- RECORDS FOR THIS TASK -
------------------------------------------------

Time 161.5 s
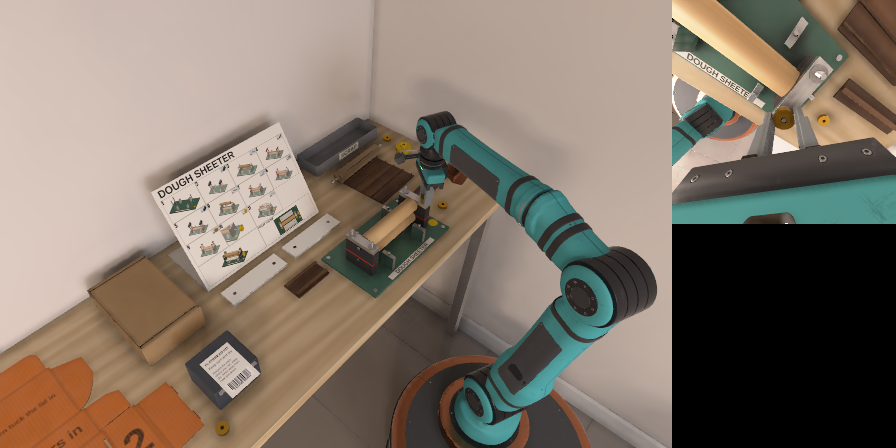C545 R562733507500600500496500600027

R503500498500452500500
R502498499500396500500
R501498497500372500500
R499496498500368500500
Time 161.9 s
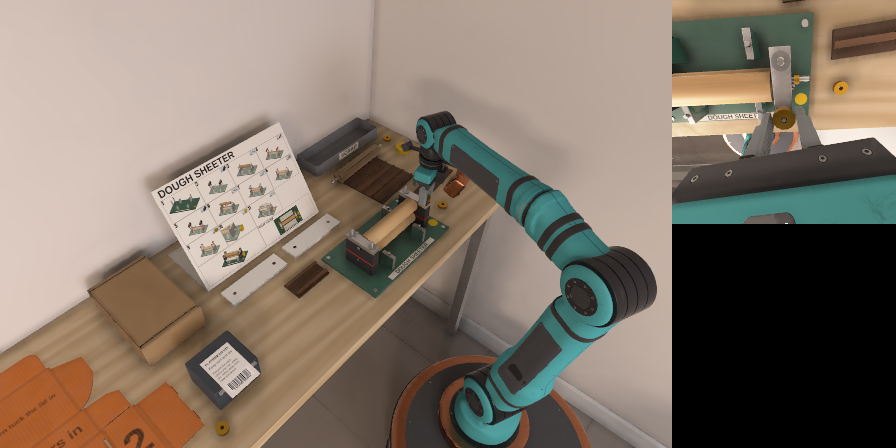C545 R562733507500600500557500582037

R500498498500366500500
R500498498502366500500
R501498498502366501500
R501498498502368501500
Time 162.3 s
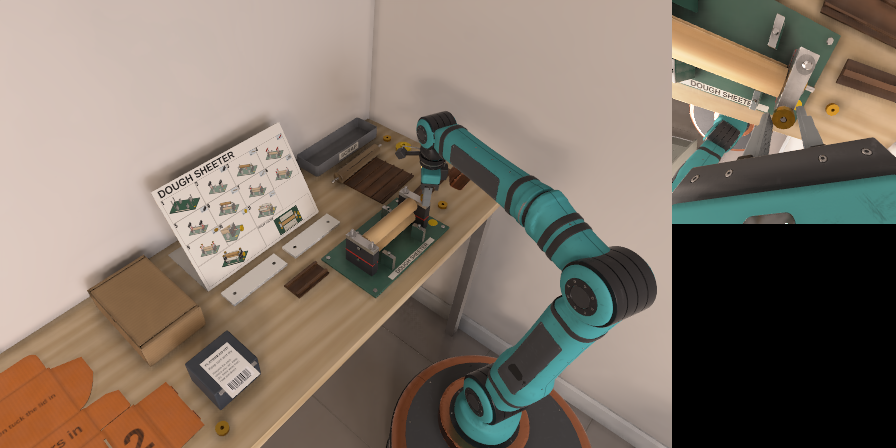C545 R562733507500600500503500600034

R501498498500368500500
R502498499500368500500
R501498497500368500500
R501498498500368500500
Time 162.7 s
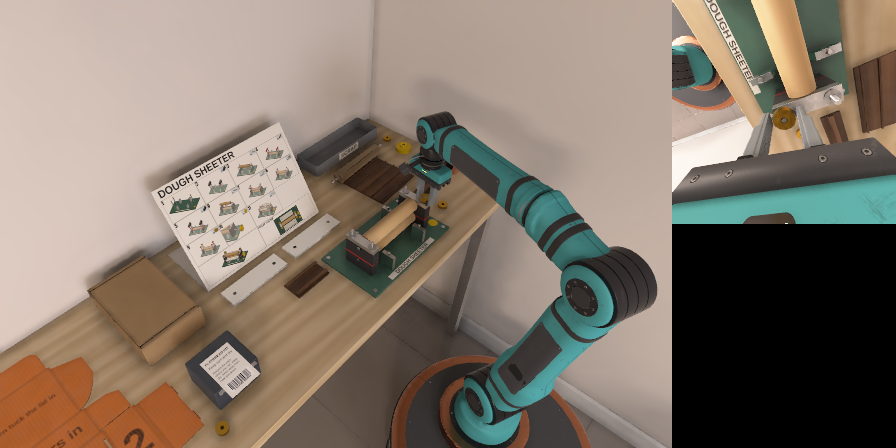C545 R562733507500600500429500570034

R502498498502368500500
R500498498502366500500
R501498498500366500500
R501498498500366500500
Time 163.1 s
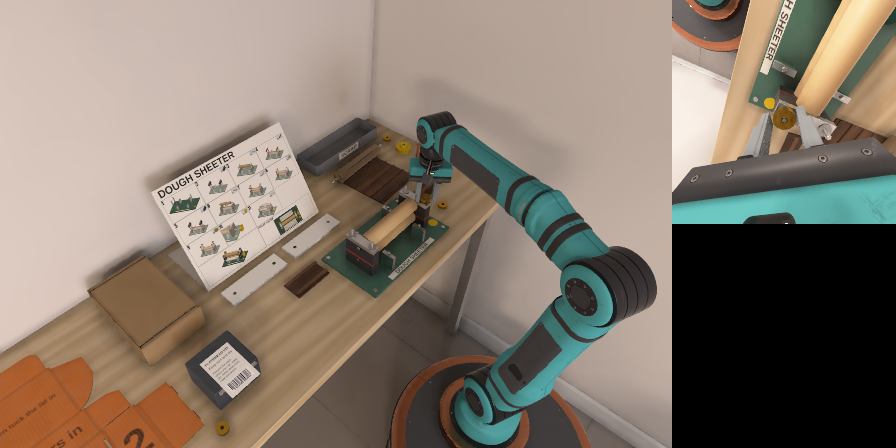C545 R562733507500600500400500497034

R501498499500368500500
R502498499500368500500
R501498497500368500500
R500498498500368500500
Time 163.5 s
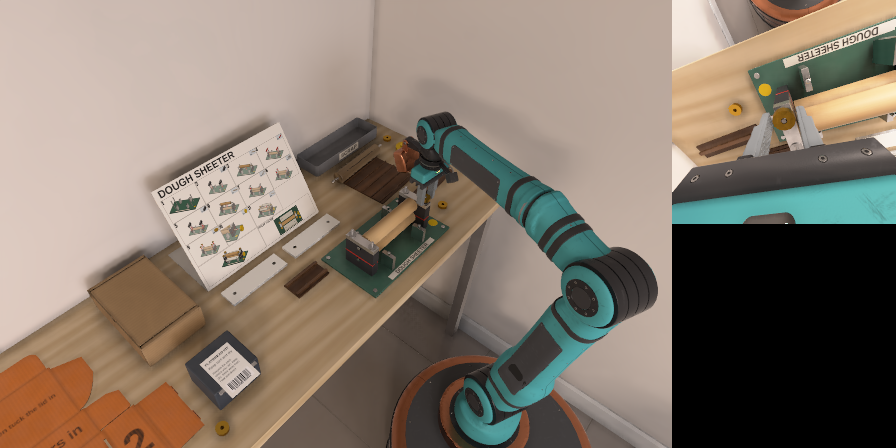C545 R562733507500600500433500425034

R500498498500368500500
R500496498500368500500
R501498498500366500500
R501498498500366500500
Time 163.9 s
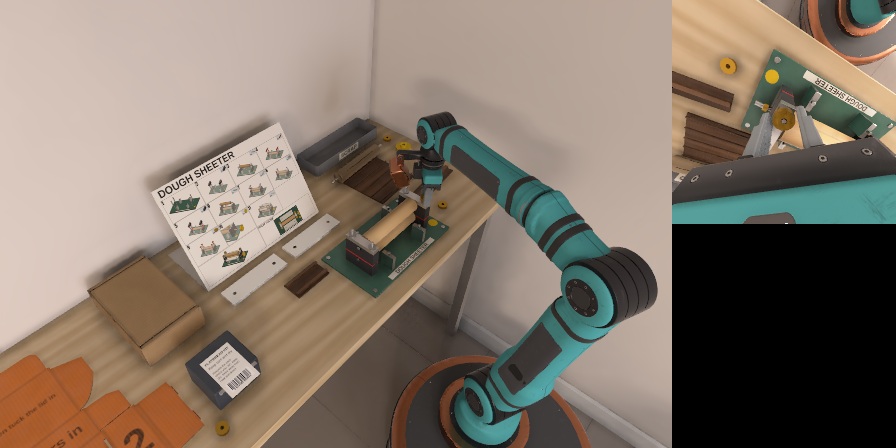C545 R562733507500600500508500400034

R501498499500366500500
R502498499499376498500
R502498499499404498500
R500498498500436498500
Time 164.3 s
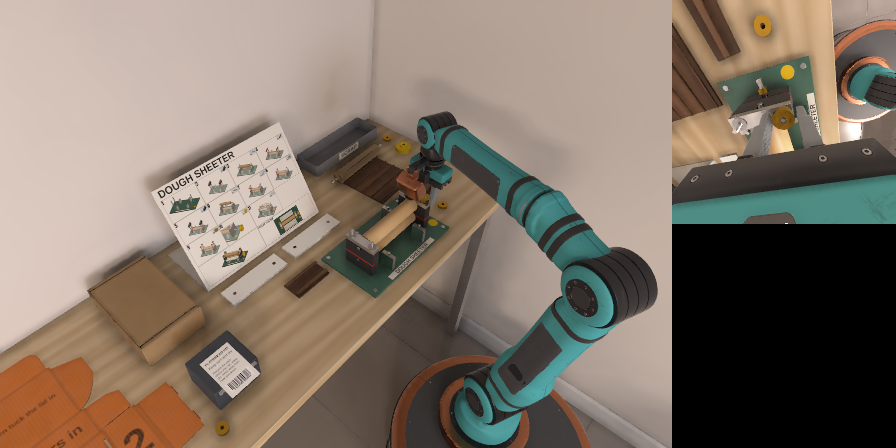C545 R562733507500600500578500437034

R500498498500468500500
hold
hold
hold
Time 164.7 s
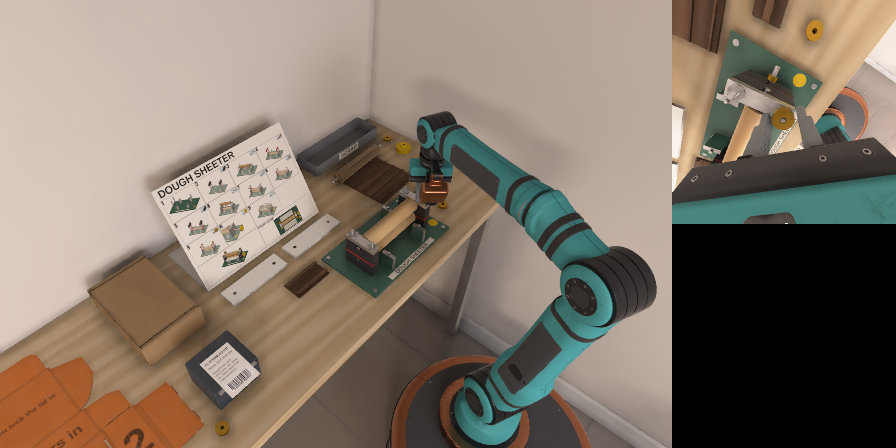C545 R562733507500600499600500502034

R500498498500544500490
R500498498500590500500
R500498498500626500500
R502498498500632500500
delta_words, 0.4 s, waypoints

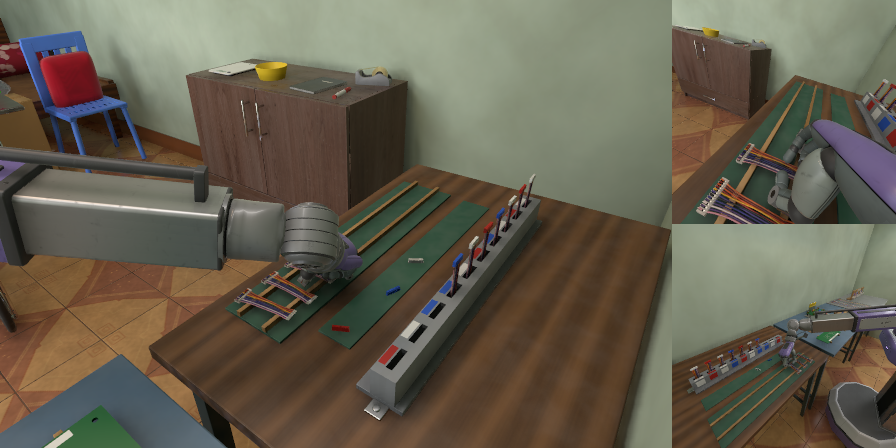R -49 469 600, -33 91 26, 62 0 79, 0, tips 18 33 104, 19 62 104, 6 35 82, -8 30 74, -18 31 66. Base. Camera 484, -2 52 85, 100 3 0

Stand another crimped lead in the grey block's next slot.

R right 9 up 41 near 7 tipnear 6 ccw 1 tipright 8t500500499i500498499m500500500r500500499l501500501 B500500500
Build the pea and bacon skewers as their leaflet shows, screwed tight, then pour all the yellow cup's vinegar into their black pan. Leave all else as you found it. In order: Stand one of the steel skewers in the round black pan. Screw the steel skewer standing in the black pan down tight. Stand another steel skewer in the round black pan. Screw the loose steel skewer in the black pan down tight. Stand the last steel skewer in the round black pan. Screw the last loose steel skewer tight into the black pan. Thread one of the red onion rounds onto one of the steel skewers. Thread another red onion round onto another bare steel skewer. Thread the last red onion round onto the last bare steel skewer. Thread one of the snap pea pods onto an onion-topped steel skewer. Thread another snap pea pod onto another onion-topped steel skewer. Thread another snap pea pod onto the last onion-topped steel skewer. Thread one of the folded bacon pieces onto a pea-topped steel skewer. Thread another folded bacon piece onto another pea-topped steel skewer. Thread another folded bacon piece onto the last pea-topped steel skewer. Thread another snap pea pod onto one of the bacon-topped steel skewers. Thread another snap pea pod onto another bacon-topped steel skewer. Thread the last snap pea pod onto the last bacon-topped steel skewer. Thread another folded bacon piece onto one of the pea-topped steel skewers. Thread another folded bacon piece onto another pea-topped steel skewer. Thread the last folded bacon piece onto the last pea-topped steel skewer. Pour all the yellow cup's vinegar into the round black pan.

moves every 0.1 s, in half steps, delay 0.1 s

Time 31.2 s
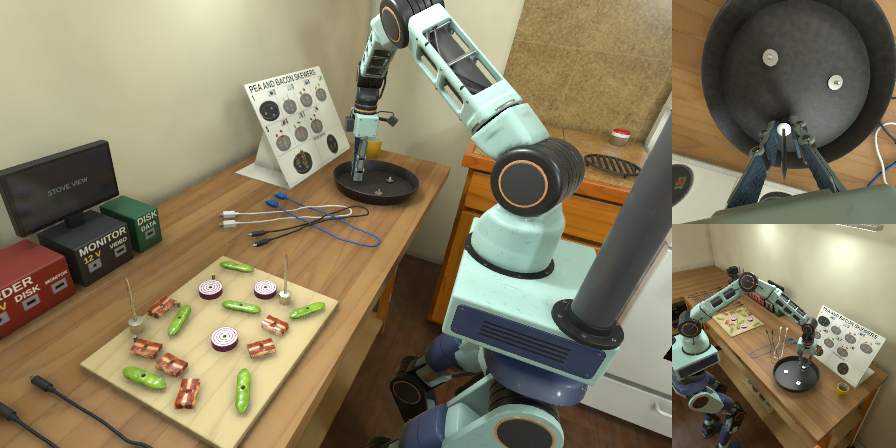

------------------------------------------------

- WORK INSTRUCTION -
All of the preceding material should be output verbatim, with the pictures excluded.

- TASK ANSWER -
Time 161.5 s
C545 R562733507500600500496500600027

R503500498500452500500
R502498499500396500500
R501498497500372500500
R499496498500368500500
Time 161.9 s
C545 R562733507500600500557500582037

R500498498500366500500
R500498498502366500500
R501498498502366501500
R501498498502368501500
Time 162.3 s
C545 R562733507500600500503500600034

R501498498500368500500
R502498499500368500500
R501498497500368500500
R501498498500368500500
Time 162.7 s
C545 R562733507500600500429500570034

R502498498502368500500
R500498498502366500500
R501498498500366500500
R501498498500366500500
Time 163.1 s
C545 R562733507500600500400500497034

R501498499500368500500
R502498499500368500500
R501498497500368500500
R500498498500368500500
Time 163.5 s
C545 R562733507500600500433500425034

R500498498500368500500
R500496498500368500500
R501498498500366500500
R501498498500366500500
Time 163.9 s
C545 R562733507500600500508500400034

R501498499500366500500
R502498499499376498500
R502498499499404498500
R500498498500436498500
Time 164.3 s
C545 R562733507500600500578500437034

R500498498500468500500
hold
hold
hold
Time 164.7 s
C545 R562733507500600499600500502034

R500498498500544500490
R500498498500590500500
R500498498500626500500
R502498498500632500500
delta_words, 0.4 s, waypoints

R -49 469 600, -33 91 26, 62 0 79, 0, tips 18 33 104, 19 62 104, 6 35 82, -8 30 74, -18 31 66. Base. Camera 484, -2 52 85, 100 3 0

Stand another crimped lead in the grey block's next slot.

R right 9 up 41 near 7 tipnear 6 ccw 1 tipright 8t500500499i500498499m500500500r500500499l501500501 B500500500
Build the pea and bacon skewers as their leaflet shows, screwed tight, then pour all the yellow cup's vinegar into their black pan. Leave all else as you found it. In order: Stand one of the steel skewers in the round black pan. Screw the steel skewer standing in the black pan down tight. Stand another steel skewer in the round black pan. Screw the loose steel skewer in the black pan down tight. Stand the last steel skewer in the round black pan. Screw the last loose steel skewer tight into the black pan. Thread one of the red onion rounds onto one of the steel skewers. Thread another red onion round onto another bare steel skewer. Thread the last red onion round onto the last bare steel skewer. Thread one of the snap pea pods onto an onion-topped steel skewer. Thread another snap pea pod onto another onion-topped steel skewer. Thread another snap pea pod onto the last onion-topped steel skewer. Thread one of the folded bacon pieces onto a pea-topped steel skewer. Thread another folded bacon piece onto another pea-topped steel skewer. Thread another folded bacon piece onto the last pea-topped steel skewer. Thread another snap pea pod onto one of the bacon-topped steel skewers. Thread another snap pea pod onto another bacon-topped steel skewer. Thread the last snap pea pod onto the last bacon-topped steel skewer. Thread another folded bacon piece onto one of the pea-topped steel skewers. Thread another folded bacon piece onto another pea-topped steel skewer. Thread the last folded bacon piece onto the last pea-topped steel skewer. Pour all the yellow cup's vinegar into the round black pan.

moves every 0.1 s, in half steps, delay 0.1 s

Time 31.2 s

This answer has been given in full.